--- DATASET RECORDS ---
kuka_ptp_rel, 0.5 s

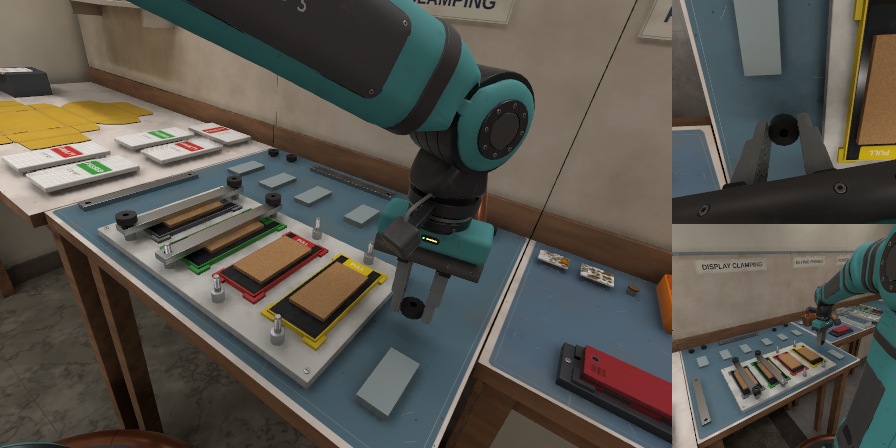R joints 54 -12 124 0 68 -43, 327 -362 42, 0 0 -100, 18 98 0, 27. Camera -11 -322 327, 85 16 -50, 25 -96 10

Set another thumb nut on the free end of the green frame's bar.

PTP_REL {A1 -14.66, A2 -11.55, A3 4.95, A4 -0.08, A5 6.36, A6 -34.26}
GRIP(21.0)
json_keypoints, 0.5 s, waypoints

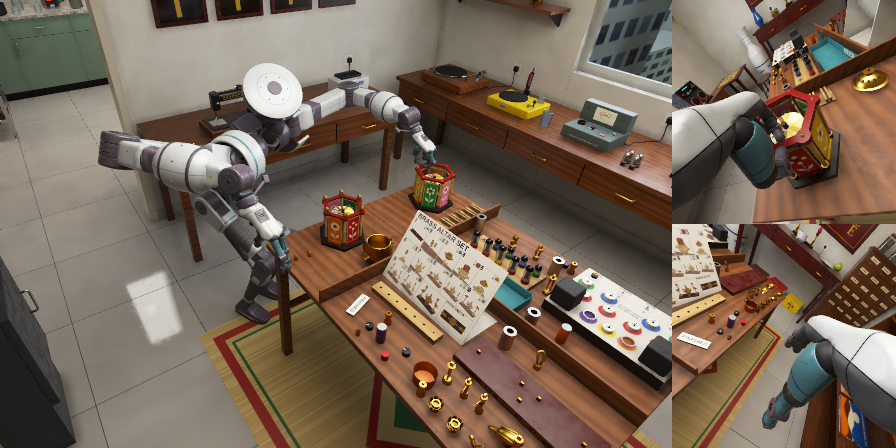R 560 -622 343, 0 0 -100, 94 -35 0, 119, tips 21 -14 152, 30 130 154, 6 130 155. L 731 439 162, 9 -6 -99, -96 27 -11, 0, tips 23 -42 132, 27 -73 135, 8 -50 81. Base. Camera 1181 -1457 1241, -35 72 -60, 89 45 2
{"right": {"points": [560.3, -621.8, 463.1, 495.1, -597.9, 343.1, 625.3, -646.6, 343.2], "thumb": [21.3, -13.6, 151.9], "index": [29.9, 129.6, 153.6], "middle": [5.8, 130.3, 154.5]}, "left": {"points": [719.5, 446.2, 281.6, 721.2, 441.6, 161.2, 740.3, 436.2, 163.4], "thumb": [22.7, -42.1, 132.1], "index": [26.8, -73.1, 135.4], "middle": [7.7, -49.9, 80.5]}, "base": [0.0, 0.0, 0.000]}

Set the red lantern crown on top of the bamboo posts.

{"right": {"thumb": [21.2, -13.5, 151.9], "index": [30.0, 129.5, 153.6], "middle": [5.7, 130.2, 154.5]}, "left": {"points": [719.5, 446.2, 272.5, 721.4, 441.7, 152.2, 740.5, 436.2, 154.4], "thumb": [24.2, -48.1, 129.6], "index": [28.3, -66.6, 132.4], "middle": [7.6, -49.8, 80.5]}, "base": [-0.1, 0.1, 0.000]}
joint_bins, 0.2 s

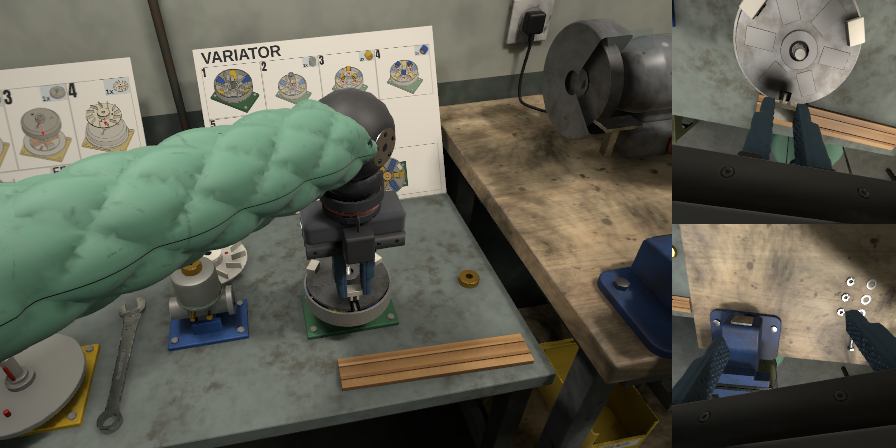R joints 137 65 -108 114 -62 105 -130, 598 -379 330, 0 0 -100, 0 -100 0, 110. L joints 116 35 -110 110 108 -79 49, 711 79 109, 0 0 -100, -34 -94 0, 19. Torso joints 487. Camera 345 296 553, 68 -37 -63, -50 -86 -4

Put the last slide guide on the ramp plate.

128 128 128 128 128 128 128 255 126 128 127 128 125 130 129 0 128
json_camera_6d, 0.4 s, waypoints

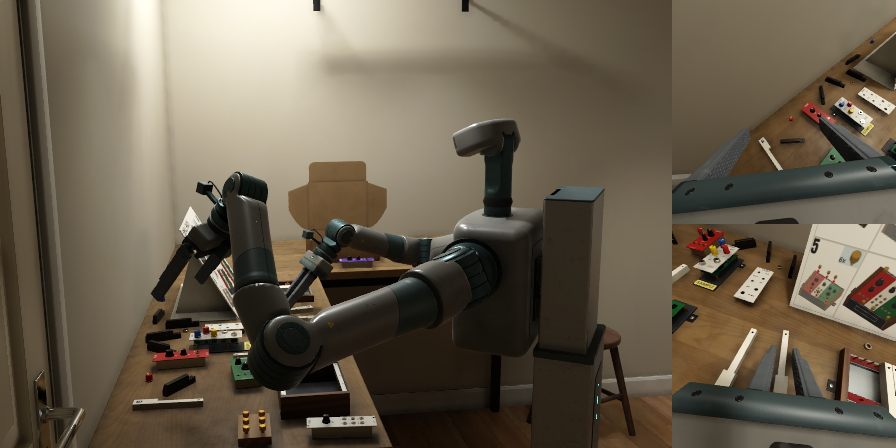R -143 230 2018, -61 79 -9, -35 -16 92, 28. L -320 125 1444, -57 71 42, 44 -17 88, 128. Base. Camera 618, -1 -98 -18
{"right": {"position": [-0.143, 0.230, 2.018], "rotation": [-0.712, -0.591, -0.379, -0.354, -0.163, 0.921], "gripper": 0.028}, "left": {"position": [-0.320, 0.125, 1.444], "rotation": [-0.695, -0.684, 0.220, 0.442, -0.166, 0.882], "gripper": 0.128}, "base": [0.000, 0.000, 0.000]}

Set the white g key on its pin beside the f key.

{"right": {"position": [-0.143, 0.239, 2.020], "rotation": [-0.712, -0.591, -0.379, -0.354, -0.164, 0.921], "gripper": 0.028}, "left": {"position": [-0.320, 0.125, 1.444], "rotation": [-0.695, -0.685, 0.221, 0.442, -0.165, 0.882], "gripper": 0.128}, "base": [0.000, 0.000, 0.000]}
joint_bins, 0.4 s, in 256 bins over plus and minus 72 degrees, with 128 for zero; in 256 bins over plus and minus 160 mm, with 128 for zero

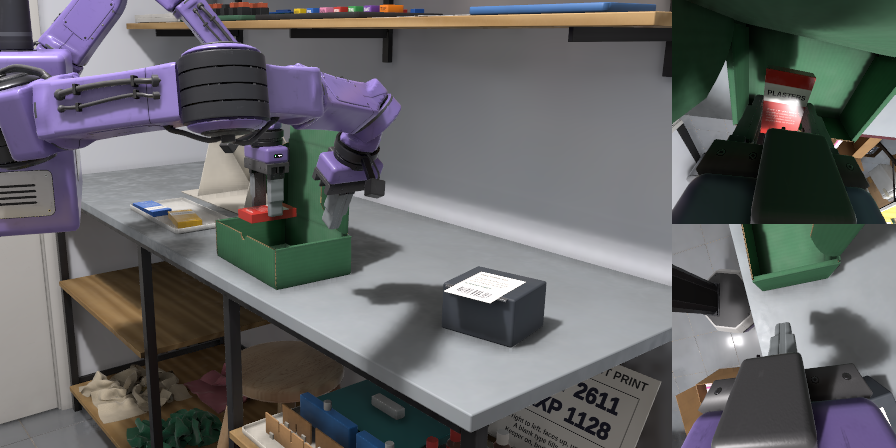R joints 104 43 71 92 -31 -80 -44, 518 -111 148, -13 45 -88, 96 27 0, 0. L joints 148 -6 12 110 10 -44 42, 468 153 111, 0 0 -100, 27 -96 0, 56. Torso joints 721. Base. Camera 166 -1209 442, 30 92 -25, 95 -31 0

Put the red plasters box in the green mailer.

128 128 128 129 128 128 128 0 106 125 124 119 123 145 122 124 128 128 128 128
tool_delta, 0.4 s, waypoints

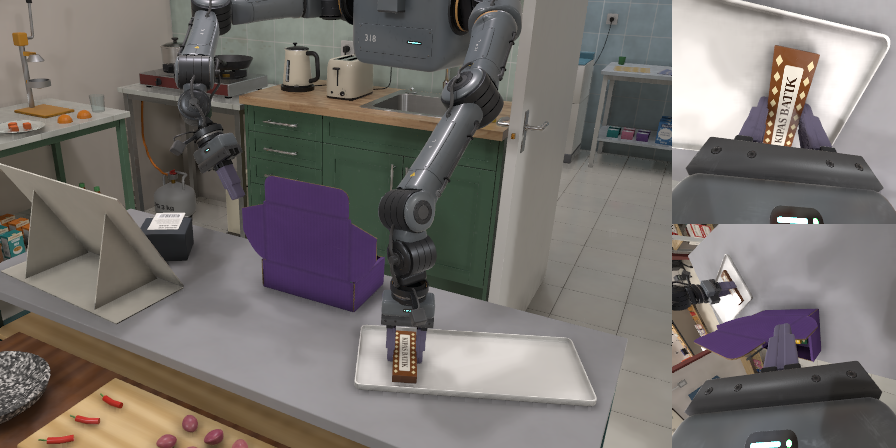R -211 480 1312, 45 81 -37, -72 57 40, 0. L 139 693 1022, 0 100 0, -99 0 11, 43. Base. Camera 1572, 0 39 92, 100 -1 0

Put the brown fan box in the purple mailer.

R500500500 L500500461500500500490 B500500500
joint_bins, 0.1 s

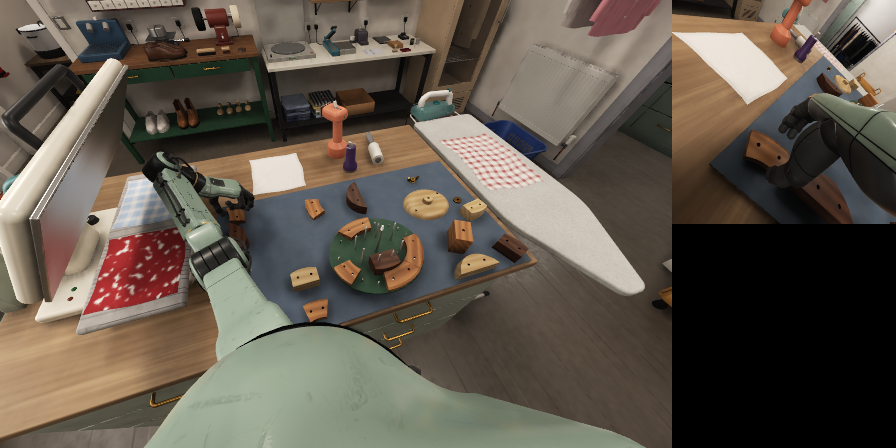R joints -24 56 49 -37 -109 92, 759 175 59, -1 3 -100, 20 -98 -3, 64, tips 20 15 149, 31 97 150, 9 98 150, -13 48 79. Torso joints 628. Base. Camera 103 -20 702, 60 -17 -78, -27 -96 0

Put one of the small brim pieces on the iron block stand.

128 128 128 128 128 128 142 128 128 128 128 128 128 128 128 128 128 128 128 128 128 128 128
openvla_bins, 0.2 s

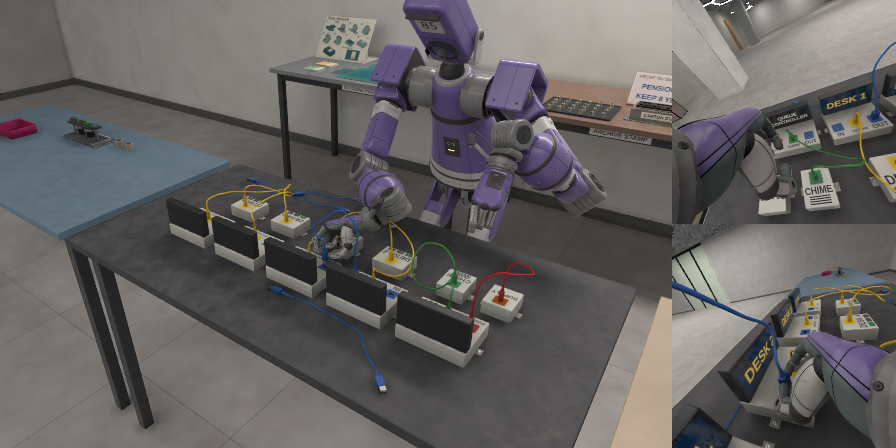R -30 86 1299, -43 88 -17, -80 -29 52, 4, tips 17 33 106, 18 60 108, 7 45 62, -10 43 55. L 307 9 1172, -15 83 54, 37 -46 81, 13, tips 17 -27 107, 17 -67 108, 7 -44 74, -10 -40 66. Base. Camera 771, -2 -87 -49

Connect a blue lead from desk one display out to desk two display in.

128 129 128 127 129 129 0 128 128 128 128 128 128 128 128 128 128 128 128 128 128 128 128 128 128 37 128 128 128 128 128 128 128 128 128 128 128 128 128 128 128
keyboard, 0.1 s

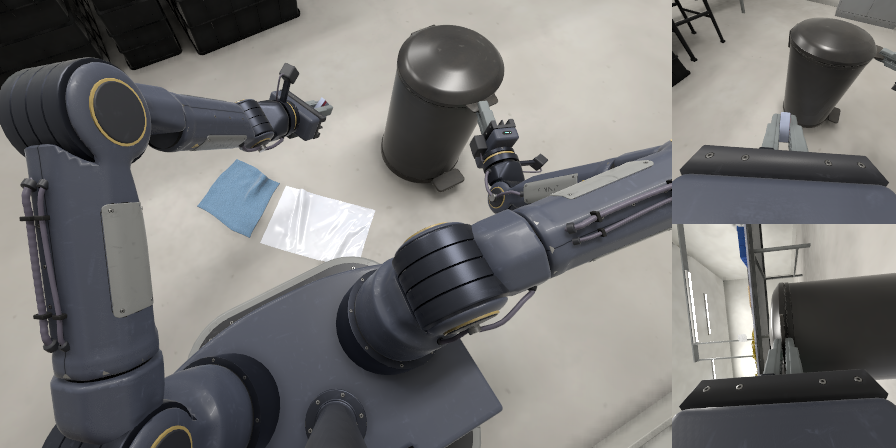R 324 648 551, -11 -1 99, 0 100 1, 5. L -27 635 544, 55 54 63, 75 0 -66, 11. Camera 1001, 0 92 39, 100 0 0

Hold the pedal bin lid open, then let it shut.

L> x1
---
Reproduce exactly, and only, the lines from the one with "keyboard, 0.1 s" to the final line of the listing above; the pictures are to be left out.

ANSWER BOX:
keyboard, 0.1 s

R 324 648 551, -11 -1 99, 0 100 1, 5. L -27 635 544, 55 54 63, 75 0 -66, 11. Camera 1001, 0 92 39, 100 0 0

Hold the pedal bin lid open, then let it shut.

L> x1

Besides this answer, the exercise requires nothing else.